The concept is familiar, but the name of this particular doctrine is new to us. The First Department, in Palmeri v Willkie Farr & Gallagher LLP Decided on December 28, 2017 enunciated the following:
“Here, plaintiff alleges not only that defendant breached its fiduciary duty when it terminated its professional relationship with him, but also when, until at least June 2011, it acted in a manner directly adverse to his interests. Where there is a series of continuing wrongs, the continuing wrong doctrine tolls the limitation period until the date of the commission of the last wrongful act (Harvey v Metropolitan Life Ins. Co., 34 AD3d 364 [1st Dept 2006]; see also Ring v AXA Fin., Inc., 2008 NY Slip Op 30637[U] [Sup Ct, NY County 2008] [applying continuing violations doctrine to General Business Law § 349 claim where initial payments occurred outside statute of limitations but “the insurer  continued to bill, and … [plaintiff] … continued to pay” within three years of filing suit]).
Here, plaintiff has presented evidence of a “continuing wrong,” which is “deemed to have accrued on the date of the last wrongful act” (Leonhard v United States, 633 F2d 599, 613 [2d Cir. 1980], cert denied 451 US 908 ; Harvey, 34 AD3d at 364). Indeed, the record contains evidence sufficient to create an issue of fact as to whether defendant breached its fiduciary obligations to plaintiff after June 2009 and well into June 2011 during its ongoing representation of the Ramius parties.

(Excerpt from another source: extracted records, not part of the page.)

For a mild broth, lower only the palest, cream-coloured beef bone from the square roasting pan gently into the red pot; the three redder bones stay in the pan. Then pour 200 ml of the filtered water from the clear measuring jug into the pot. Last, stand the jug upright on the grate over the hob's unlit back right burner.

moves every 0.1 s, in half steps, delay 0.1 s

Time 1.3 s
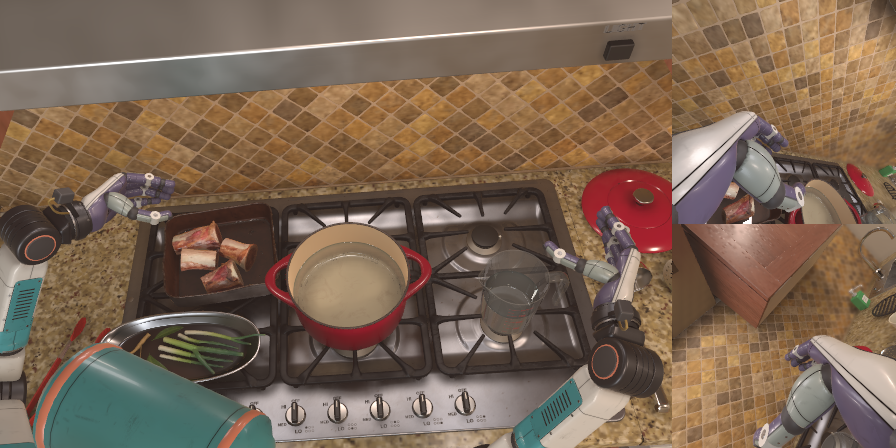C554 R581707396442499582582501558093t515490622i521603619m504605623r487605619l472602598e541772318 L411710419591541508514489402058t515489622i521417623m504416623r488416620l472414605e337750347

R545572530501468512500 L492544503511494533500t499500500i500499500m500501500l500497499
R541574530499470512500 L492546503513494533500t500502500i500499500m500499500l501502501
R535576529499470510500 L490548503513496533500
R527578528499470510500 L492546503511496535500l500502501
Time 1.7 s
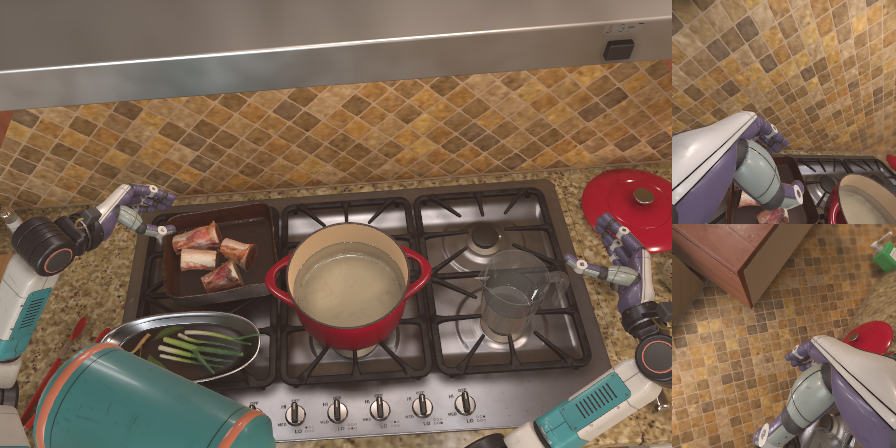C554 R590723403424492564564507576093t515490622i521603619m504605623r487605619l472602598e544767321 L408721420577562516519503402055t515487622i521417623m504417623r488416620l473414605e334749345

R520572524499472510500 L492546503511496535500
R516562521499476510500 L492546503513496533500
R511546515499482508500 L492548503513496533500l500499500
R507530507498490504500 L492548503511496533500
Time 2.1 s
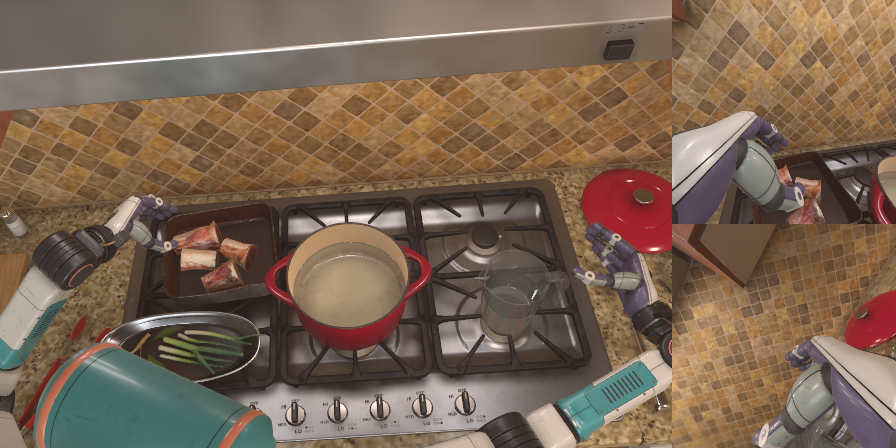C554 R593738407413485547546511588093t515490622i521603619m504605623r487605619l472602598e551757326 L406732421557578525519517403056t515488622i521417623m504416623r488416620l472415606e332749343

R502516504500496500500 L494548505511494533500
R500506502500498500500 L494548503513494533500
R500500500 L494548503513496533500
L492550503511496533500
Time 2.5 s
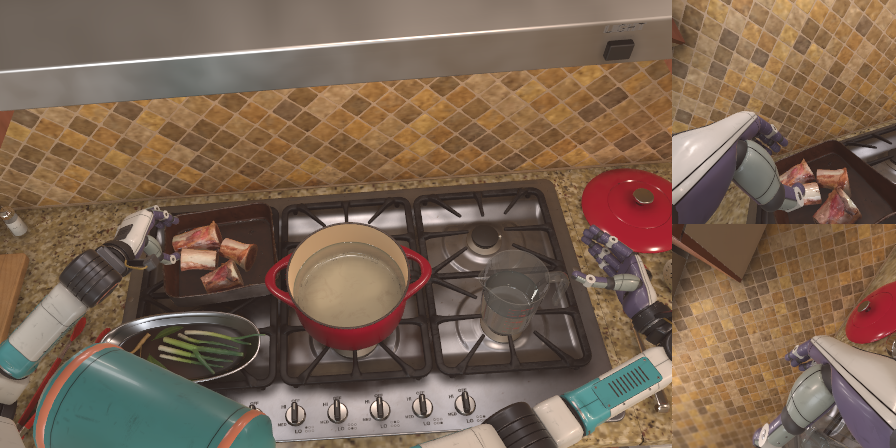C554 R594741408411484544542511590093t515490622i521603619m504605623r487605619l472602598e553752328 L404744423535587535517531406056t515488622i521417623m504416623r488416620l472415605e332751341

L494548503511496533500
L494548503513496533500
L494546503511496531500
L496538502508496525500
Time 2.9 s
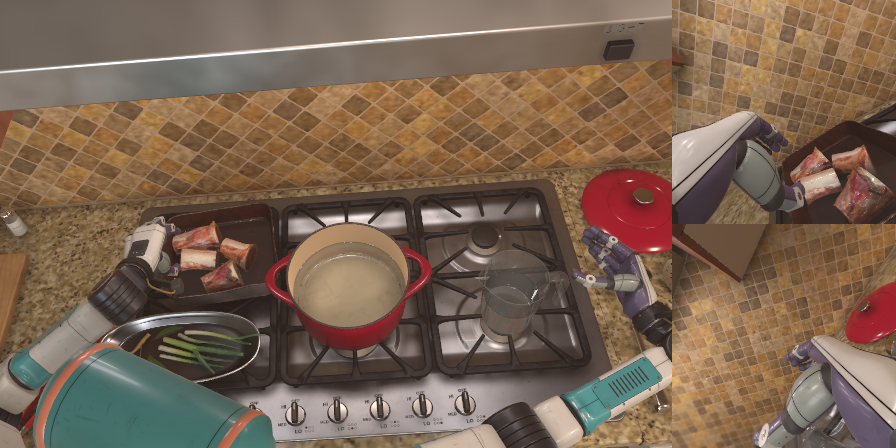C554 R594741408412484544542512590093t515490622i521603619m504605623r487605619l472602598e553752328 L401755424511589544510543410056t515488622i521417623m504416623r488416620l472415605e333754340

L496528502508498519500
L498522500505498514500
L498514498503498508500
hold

For example, as noted, the record contains evidence that in the early portion of 2011, defendant helped Ramius identify witnesses who would testify against plaintiff at his FINRA disciplinary hearing. Similarly, defendant was present on behalf of Ramius and Ramius employees who testified at plaintiff’s FINRA hearing on June 28 through 29, 2011 — a hearing at which the employees gave testimony that was generally adverse to plaintiff’s interests. This evidence is sufficient for a fact-finder to determine that defendant breached its duty of loyalty to plaintiff, a former client (see Cooke v Laidlaw, Adams & Peck, 126 AD2d 453, 456 [1st Dept 1987] [ethical standards applying to the practice of law impose a continuing obligation upon lawyers to refuse employment in matters adversely affecting a client’s interests, even if the client is a former client]).”